Python - Query with Filters
# Create query embedding
query = "How do computers learn?"
query_response = client.embeddings.create(
    input=[query],
    model="text-embedding-3-small"
)
query_vector = query_response.data[0].embedding

# Search with metadata filter
results = index.query(
    vector=query_vector,
    top_k=5,
    namespace="articles",
    include_metadata=True,
    filter={"category": {"$eq": "ai"}}
)

for match in results.matches:
    print(f"Score: {match.score:.4f} | {match.metadata['text']}")
# Score: 0.9234 | Machine learning uses algorithms to learn from data
# Score: 0.8891 | Neural networks are inspired by the human brain

Namespaces

Namespaces partition data within a single index. Each namespace is isolated — queries only search within the specified namespace. This is perfect for multi-tenancy.

Python - Using Namespaces
# Upsert to different namespaces
index.upsert(vectors=team_a_vectors, namespace="team-a")
index.upsert(vectors=team_b_vectors, namespace="team-b")

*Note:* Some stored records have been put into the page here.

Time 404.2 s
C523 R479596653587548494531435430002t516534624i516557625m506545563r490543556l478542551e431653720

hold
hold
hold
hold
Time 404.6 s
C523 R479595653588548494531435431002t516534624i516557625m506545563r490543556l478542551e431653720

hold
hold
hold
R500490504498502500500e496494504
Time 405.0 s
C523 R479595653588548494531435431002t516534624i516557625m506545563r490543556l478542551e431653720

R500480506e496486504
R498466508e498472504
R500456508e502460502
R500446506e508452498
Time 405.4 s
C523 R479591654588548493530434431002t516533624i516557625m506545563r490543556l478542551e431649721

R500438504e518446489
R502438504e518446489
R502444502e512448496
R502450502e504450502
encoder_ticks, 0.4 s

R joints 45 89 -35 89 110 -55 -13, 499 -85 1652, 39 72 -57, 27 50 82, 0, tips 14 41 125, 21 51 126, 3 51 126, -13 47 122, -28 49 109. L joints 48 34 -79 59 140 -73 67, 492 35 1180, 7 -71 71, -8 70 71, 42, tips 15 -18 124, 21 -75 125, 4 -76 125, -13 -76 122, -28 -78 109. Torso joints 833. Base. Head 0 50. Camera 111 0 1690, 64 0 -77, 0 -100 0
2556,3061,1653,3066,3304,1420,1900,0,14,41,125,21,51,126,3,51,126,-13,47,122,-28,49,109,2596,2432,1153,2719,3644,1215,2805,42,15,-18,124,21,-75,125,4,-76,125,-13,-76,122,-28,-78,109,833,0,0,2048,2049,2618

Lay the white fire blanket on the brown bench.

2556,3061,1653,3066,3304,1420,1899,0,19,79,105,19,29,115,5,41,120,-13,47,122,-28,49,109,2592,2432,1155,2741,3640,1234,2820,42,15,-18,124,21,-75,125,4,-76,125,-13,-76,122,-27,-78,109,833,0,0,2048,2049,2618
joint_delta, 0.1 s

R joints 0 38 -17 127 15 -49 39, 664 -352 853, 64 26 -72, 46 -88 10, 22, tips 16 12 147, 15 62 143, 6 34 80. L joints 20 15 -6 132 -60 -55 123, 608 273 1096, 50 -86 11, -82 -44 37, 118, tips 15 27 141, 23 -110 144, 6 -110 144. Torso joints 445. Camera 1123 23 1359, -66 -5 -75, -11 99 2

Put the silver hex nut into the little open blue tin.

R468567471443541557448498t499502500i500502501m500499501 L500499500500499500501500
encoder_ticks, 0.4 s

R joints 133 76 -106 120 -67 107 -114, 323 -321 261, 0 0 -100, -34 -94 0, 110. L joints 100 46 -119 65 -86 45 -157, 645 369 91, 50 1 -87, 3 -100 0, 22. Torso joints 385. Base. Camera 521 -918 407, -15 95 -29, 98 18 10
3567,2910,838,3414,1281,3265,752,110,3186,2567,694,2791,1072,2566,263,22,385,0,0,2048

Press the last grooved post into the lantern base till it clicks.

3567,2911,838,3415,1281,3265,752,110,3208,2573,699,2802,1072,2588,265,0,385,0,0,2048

# Query only Team A's data
results = index.query(
    vector=query_vector,
    top_k=10,
    namespace="team-a"
)

Serverless vs Pod-Based

Feature Serverless Pod-Based
Pricing Pay per query + storage Pay per pod (fixed hourly)
Scaling Automatic, scales to zero Manual, always-on
Best for Variable workloads, development Predictable, high-throughput
Cold start Possible after idle None (always warm)

Pricing Overview

  • Free tier: 100K vectors, 1 serverless index. Good for development.
  • Standard: Pay-as-you-go for storage ($0.33/GB/month) and queries.
  • Enterprise: Custom pricing, SLAs, dedicated support, SSO.
When to choose Pinecone: Choose Pinecone when you want zero infrastructure management, need production-ready reliability, and prefer a managed service. It is the easiest vector database to get started with and scales seamlessly.

💡 Try It Yourself

Sign up for a free Pinecone account, create a serverless index, and upsert 10 sample vectors. Then query them and experiment with metadata filters.

Hands-on practice is the fastest way to learn. Try different filter operators: $eq, $ne, $gt, $lt, $in, $nin.